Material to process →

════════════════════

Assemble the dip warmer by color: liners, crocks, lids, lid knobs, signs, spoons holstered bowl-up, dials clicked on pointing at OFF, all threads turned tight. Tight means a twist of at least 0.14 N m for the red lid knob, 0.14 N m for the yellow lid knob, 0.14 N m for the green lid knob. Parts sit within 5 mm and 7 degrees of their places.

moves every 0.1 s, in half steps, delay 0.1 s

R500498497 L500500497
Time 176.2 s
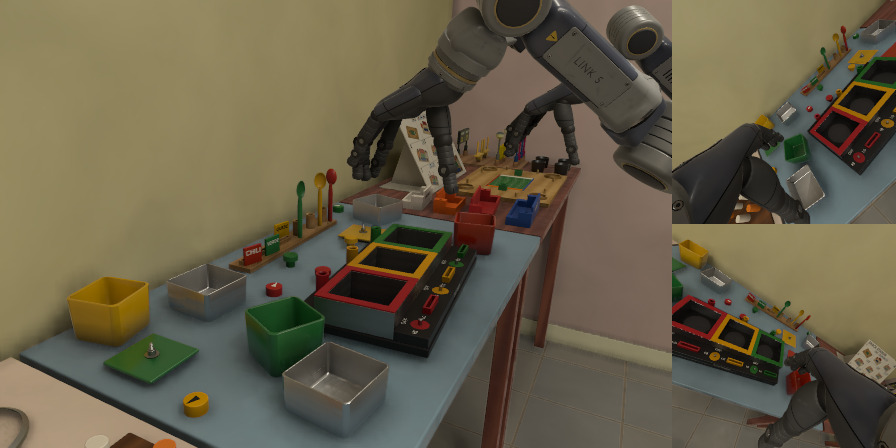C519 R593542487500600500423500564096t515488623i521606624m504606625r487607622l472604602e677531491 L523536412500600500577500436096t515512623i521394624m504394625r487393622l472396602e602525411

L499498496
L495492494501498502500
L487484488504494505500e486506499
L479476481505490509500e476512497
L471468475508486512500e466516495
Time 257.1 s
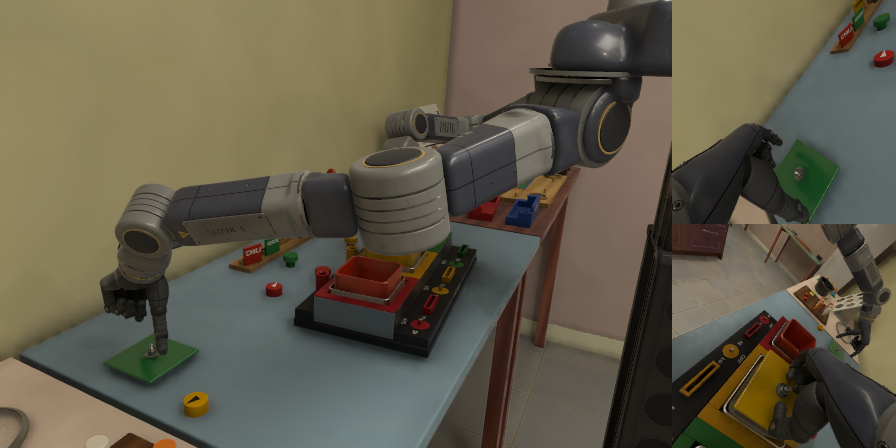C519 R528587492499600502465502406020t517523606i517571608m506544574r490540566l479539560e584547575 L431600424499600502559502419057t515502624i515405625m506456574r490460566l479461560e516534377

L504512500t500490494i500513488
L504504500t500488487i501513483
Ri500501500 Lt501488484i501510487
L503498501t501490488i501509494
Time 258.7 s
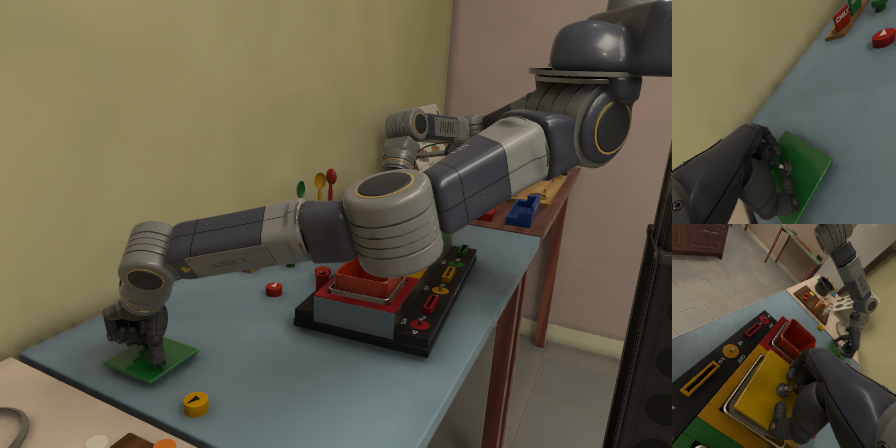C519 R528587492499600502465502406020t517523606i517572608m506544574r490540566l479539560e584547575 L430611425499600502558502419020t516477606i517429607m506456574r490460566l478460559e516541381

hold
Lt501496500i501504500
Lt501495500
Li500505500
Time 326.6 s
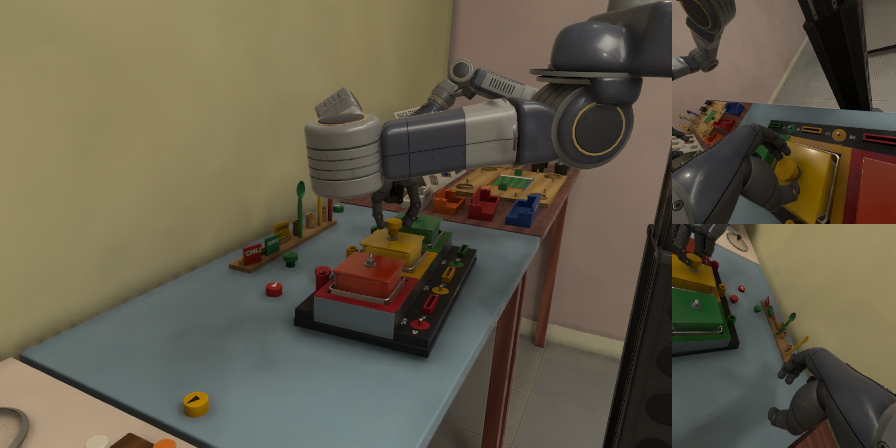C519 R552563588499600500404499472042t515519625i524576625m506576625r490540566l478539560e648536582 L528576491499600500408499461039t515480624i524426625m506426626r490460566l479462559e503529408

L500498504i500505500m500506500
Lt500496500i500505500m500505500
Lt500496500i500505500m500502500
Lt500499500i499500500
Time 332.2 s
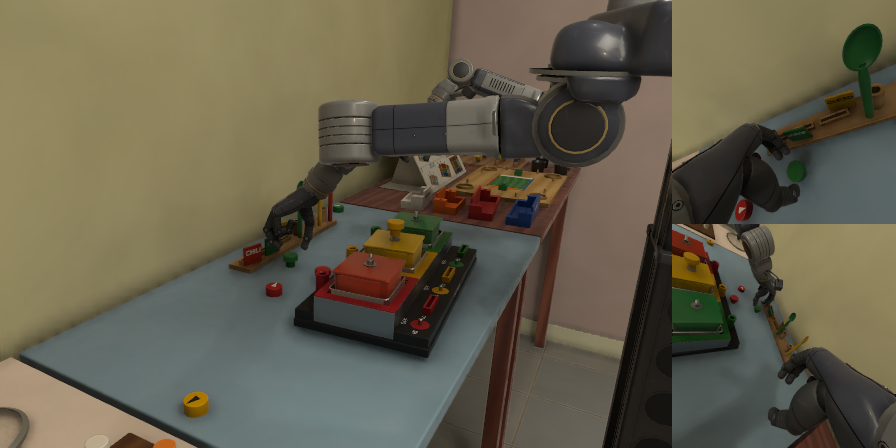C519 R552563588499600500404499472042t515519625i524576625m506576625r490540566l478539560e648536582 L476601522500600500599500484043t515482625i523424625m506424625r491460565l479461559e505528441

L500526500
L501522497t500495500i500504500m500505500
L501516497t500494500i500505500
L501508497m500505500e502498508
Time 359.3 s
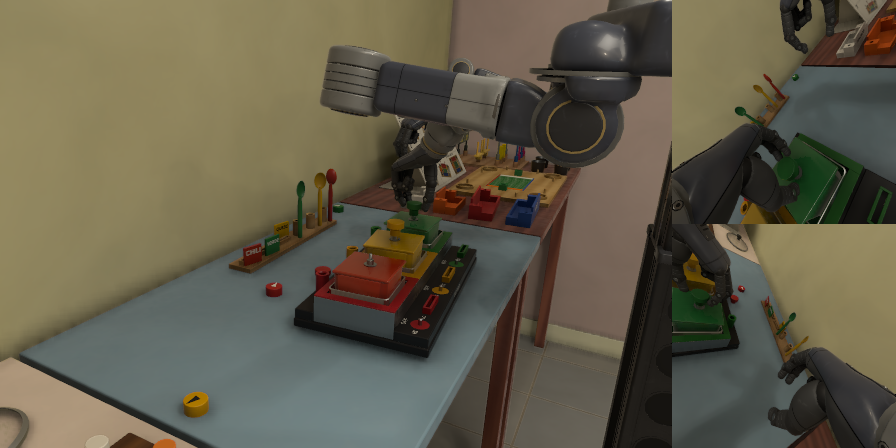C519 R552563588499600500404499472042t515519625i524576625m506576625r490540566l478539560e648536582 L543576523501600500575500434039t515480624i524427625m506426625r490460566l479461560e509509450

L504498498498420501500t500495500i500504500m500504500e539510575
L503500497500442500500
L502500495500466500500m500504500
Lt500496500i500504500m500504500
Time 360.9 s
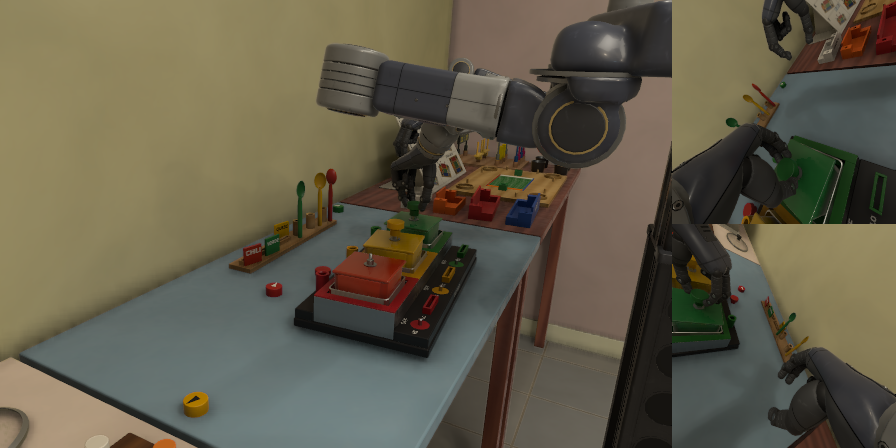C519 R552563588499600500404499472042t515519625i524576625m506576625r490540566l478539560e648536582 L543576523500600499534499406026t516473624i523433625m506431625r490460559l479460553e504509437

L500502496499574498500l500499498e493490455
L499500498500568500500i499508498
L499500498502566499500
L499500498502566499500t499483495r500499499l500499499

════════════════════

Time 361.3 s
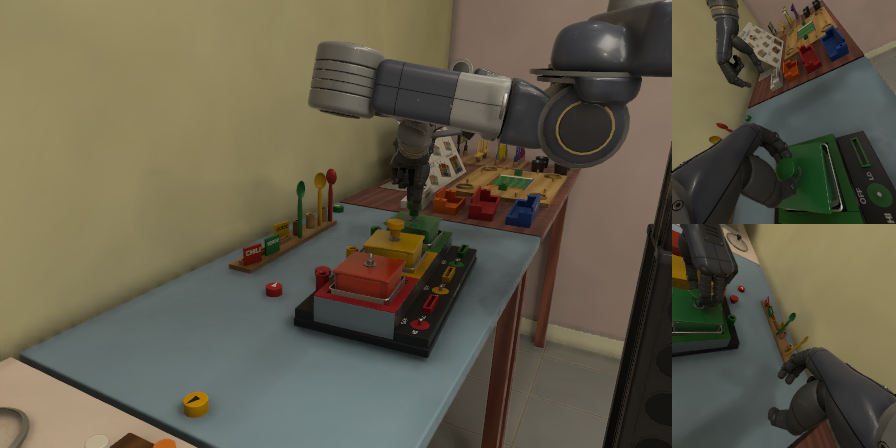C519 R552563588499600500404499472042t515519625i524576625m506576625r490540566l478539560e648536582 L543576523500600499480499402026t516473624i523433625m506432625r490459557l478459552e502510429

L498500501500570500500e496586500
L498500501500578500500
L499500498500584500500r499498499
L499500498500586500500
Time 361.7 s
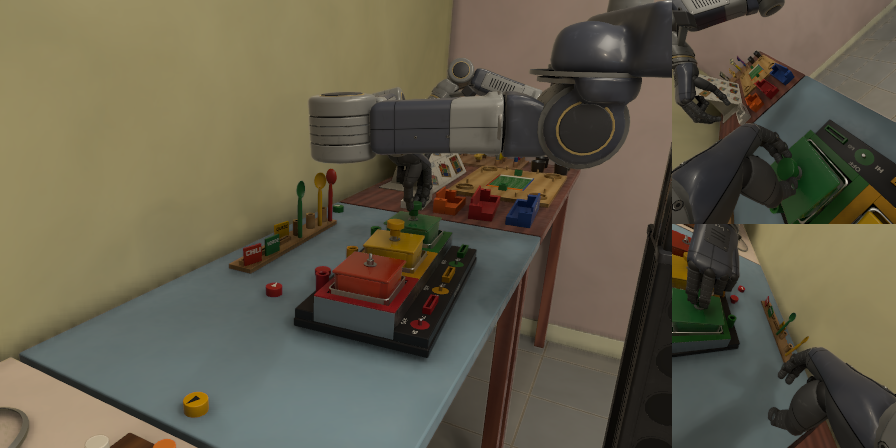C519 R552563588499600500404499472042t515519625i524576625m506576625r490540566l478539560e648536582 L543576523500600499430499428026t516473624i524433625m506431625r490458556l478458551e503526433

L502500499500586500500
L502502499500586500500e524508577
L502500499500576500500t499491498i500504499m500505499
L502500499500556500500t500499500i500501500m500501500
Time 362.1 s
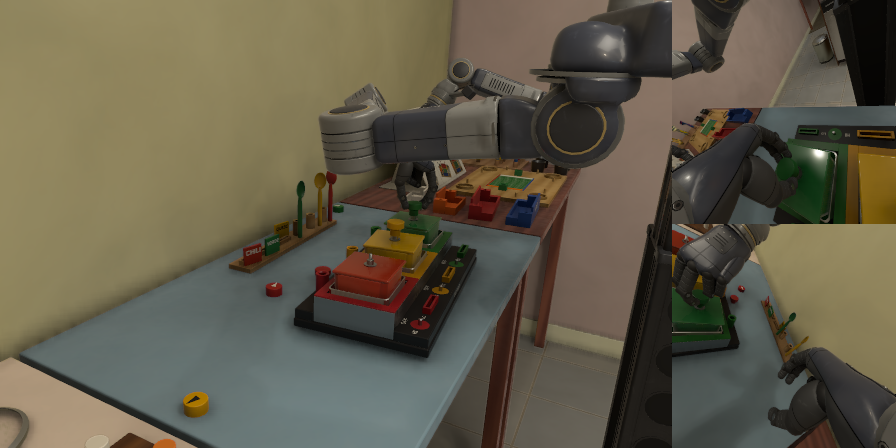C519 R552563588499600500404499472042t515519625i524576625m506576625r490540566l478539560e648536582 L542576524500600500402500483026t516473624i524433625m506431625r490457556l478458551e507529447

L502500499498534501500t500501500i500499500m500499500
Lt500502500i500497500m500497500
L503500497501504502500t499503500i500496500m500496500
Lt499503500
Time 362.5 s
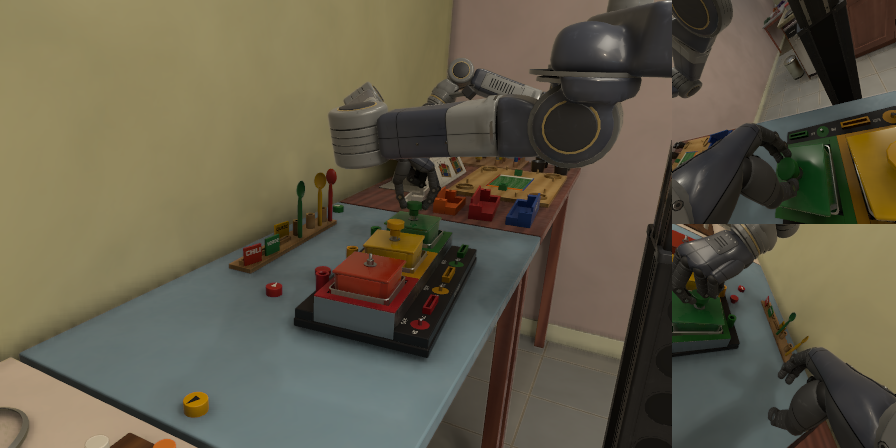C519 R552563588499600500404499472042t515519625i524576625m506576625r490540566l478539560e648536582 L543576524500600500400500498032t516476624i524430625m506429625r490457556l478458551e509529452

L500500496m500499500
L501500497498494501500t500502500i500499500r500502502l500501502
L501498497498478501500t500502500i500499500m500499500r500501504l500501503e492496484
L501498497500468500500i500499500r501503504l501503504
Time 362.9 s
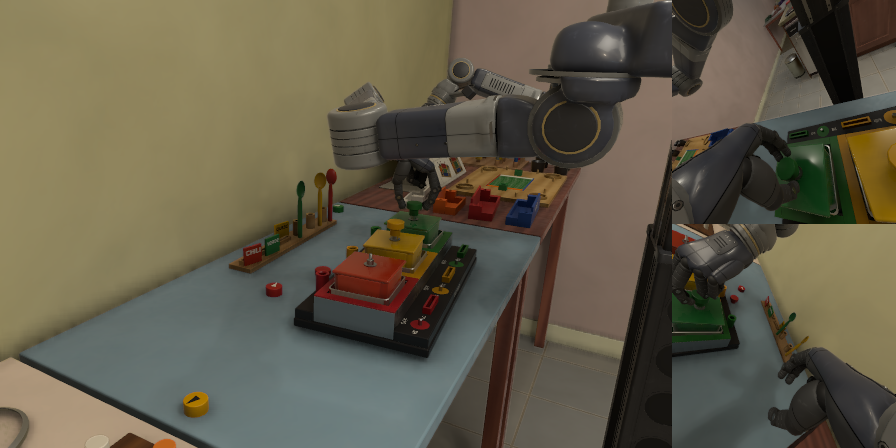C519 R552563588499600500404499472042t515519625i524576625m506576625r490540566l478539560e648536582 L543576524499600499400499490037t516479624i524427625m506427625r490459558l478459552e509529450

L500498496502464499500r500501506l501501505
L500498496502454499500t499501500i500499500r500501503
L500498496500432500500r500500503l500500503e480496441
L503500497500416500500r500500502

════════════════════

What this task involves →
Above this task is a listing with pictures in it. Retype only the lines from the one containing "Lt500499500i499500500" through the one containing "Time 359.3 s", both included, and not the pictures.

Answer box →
Lt500499500i499500500
Time 332.2 s
C519 R552563588499600500404499472042t515519625i524576625m506576625r490540566l478539560e648536582 L476601522500600500599500484043t515482625i523424625m506424625r491460565l479461559e505528441

L500526500
L501522497t500495500i500504500m500505500
L501516497t500494500i500505500
L501508497m500505500e502498508
Time 359.3 s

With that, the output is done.